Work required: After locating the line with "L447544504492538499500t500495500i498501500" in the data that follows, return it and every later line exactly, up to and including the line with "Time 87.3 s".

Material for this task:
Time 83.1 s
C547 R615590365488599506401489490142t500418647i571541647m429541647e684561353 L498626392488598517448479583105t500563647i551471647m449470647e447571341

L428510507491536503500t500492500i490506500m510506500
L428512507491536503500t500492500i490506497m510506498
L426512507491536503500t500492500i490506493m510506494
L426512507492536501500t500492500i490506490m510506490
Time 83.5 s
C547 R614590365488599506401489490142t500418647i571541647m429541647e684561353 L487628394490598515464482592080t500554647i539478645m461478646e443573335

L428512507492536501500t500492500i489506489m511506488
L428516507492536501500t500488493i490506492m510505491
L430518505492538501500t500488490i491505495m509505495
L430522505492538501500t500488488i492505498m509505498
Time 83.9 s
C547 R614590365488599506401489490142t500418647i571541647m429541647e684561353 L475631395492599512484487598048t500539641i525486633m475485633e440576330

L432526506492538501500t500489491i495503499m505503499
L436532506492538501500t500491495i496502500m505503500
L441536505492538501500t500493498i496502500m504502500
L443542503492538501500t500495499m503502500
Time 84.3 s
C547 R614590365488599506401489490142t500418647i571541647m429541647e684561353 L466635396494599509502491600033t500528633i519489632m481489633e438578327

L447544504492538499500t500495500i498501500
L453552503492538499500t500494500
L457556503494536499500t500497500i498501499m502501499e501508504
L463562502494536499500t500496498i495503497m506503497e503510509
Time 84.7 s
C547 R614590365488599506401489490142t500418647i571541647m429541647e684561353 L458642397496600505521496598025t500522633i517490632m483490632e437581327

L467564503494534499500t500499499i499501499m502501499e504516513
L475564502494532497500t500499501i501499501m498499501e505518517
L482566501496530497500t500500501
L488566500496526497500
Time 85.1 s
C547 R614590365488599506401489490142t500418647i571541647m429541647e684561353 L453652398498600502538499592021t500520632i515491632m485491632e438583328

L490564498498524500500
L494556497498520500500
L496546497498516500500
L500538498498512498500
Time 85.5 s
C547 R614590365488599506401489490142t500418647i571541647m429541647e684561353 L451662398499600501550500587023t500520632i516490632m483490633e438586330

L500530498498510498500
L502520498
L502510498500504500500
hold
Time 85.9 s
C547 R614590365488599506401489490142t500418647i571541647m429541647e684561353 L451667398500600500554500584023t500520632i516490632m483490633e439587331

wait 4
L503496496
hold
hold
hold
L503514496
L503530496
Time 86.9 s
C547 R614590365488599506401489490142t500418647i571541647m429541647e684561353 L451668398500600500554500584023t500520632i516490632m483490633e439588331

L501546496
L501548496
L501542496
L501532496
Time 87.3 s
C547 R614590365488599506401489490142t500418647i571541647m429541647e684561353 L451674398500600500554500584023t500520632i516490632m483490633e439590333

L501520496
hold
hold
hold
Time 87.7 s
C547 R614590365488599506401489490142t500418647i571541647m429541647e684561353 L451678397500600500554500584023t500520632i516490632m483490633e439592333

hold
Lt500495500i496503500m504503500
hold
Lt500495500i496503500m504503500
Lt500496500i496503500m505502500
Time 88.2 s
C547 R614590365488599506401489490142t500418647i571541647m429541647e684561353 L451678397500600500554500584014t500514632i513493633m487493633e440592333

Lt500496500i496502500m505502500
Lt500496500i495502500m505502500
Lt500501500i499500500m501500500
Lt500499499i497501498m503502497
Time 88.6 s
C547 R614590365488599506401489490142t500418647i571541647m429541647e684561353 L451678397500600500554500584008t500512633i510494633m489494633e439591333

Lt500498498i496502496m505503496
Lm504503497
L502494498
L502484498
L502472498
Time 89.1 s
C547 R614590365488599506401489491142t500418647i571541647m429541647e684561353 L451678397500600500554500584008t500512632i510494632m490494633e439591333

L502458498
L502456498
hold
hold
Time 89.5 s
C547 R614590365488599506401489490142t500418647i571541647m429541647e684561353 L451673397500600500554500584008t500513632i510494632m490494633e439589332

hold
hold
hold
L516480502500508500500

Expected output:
L447544504492538499500t500495500i498501500
L453552503492538499500t500494500
L457556503494536499500t500497500i498501499m502501499e501508504
L463562502494536499500t500496498i495503497m506503497e503510509
Time 84.7 s
C547 R614590365488599506401489490142t500418647i571541647m429541647e684561353 L458642397496600505521496598025t500522633i517490632m483490632e437581327

L467564503494534499500t500499499i499501499m502501499e504516513
L475564502494532497500t500499501i501499501m498499501e505518517
L482566501496530497500t500500501
L488566500496526497500
Time 85.1 s
C547 R614590365488599506401489490142t500418647i571541647m429541647e684561353 L453652398498600502538499592021t500520632i515491632m485491632e438583328

L490564498498524500500
L494556497498520500500
L496546497498516500500
L500538498498512498500
Time 85.5 s
C547 R614590365488599506401489490142t500418647i571541647m429541647e684561353 L451662398499600501550500587023t500520632i516490632m483490633e438586330

L500530498498510498500
L502520498
L502510498500504500500
hold
Time 85.9 s
C547 R614590365488599506401489490142t500418647i571541647m429541647e684561353 L451667398500600500554500584023t500520632i516490632m483490633e439587331

wait 4
L503496496
hold
hold
hold
L503514496
L503530496
Time 86.9 s
C547 R614590365488599506401489490142t500418647i571541647m429541647e684561353 L451668398500600500554500584023t500520632i516490632m483490633e439588331

L501546496
L501548496
L501542496
L501532496
Time 87.3 s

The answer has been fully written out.